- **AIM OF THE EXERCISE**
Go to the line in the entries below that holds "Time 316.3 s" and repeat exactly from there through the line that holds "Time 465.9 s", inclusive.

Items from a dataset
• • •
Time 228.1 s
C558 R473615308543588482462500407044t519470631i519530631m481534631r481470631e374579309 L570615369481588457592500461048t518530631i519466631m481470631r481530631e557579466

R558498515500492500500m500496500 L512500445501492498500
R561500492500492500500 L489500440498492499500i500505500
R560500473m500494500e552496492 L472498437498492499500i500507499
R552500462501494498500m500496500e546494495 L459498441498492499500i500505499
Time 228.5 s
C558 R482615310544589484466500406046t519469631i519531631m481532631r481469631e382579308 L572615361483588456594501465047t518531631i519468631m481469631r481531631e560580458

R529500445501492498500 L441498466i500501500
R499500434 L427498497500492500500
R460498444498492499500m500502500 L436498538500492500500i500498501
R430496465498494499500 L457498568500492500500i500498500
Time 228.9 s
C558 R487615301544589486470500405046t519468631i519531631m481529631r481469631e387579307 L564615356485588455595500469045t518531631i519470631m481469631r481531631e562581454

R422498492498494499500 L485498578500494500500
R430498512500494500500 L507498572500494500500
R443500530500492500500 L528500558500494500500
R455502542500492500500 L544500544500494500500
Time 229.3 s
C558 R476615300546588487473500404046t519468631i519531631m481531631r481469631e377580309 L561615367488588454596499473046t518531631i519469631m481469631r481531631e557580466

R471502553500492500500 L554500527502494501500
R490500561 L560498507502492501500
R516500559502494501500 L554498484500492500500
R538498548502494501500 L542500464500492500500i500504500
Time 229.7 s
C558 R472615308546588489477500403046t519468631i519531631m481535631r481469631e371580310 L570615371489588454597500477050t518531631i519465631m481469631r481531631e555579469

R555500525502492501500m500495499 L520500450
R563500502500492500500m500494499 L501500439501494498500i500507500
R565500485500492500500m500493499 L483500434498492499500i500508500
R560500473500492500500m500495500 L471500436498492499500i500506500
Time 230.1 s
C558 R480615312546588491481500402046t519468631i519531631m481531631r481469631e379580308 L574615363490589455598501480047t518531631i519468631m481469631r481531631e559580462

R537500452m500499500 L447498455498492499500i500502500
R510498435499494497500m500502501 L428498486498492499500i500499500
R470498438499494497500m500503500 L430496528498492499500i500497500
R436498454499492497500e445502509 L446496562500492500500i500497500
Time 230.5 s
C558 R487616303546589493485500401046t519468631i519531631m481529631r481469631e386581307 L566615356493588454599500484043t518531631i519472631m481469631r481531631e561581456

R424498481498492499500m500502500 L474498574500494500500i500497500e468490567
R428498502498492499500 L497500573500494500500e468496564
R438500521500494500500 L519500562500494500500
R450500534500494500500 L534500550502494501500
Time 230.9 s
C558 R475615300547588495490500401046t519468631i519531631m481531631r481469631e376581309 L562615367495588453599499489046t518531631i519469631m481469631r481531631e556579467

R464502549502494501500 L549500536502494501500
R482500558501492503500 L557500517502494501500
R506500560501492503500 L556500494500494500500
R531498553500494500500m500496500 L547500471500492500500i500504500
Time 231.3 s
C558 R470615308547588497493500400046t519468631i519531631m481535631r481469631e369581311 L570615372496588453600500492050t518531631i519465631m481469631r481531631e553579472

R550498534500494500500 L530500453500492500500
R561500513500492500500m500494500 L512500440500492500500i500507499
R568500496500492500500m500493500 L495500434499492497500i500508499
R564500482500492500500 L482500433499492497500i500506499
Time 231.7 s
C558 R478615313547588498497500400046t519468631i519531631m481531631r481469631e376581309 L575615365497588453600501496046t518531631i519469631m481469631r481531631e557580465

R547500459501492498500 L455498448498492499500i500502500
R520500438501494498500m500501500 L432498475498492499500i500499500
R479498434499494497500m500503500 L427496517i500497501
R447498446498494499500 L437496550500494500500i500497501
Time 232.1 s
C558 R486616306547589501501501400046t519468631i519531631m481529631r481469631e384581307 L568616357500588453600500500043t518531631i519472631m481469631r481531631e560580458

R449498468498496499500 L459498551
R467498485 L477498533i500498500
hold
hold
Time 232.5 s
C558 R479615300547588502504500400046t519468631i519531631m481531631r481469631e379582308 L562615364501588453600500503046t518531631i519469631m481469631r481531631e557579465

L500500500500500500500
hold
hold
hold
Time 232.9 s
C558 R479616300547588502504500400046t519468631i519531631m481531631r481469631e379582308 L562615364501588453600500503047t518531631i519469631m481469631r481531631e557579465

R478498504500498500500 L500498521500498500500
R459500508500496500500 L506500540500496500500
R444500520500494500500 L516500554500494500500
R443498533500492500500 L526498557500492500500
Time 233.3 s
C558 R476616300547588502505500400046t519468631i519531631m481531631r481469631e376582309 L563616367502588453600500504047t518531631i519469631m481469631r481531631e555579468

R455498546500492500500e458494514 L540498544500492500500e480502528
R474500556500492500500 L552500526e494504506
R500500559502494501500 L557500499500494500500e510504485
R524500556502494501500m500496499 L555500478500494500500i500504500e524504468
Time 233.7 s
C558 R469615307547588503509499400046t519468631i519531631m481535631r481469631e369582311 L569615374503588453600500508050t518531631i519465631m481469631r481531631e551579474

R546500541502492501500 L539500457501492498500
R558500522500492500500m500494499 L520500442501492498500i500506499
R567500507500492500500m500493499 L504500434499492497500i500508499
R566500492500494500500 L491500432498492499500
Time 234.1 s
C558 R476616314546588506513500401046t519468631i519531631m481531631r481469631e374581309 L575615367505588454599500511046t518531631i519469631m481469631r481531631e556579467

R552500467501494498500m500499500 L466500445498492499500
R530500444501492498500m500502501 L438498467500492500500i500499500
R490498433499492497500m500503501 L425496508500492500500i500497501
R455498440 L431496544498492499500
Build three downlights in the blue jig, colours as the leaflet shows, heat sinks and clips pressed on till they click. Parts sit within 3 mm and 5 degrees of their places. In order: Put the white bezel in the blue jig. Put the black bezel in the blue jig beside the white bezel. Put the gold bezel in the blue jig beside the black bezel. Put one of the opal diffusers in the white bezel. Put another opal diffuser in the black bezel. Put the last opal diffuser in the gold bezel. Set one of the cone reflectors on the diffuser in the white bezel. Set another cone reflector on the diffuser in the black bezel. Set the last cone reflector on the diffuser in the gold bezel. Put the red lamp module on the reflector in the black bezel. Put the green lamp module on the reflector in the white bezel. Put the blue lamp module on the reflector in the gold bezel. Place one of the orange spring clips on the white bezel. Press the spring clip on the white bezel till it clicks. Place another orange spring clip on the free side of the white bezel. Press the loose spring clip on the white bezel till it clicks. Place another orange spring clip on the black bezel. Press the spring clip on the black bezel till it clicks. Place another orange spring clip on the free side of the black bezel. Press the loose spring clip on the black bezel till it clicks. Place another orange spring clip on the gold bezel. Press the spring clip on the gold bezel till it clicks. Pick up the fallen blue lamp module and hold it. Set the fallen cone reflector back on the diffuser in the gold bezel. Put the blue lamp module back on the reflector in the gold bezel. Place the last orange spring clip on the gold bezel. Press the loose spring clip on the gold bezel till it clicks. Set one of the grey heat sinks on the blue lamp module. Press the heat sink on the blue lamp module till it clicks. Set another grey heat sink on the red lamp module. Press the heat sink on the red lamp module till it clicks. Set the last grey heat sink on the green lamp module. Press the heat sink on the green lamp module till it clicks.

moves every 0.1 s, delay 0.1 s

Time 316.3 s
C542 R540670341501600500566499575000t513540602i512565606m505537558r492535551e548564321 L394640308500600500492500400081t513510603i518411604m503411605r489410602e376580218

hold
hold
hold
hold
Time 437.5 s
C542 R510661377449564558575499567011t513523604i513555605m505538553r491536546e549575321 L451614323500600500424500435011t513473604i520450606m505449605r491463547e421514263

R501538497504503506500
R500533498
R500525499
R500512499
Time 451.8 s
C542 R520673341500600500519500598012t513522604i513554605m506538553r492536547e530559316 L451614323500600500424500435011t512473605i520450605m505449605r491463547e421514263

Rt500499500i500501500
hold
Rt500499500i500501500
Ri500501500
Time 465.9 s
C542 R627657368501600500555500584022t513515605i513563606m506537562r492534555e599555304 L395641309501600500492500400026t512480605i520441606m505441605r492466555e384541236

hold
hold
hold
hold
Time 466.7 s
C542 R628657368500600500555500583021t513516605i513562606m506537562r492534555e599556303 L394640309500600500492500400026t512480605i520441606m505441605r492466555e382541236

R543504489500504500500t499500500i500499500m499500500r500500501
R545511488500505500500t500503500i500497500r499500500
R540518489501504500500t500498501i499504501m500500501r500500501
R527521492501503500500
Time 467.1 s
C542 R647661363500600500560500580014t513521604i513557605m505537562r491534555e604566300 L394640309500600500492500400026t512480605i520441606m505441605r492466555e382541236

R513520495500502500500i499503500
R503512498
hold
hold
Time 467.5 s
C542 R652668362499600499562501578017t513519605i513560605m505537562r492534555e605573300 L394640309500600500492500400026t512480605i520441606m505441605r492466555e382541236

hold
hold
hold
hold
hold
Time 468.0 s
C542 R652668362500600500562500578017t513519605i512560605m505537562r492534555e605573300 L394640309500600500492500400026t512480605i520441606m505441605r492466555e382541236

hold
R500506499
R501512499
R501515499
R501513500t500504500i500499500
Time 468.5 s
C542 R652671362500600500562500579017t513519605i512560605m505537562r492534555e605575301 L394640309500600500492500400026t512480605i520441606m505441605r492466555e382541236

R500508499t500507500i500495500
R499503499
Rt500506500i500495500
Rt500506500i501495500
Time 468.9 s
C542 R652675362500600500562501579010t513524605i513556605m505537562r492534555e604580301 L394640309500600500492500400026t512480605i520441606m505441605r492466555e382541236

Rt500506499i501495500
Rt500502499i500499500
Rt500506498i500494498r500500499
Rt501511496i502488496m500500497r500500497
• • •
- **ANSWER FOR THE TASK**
Time 316.3 s
C542 R540670341501600500566499575000t513540602i512565606m505537558r492535551e548564321 L394640308500600500492500400081t513510603i518411604m503411605r489410602e376580218

hold
hold
hold
hold
Time 437.5 s
C542 R510661377449564558575499567011t513523604i513555605m505538553r491536546e549575321 L451614323500600500424500435011t513473604i520450606m505449605r491463547e421514263

R501538497504503506500
R500533498
R500525499
R500512499
Time 451.8 s
C542 R520673341500600500519500598012t513522604i513554605m506538553r492536547e530559316 L451614323500600500424500435011t512473605i520450605m505449605r491463547e421514263

Rt500499500i500501500
hold
Rt500499500i500501500
Ri500501500
Time 465.9 s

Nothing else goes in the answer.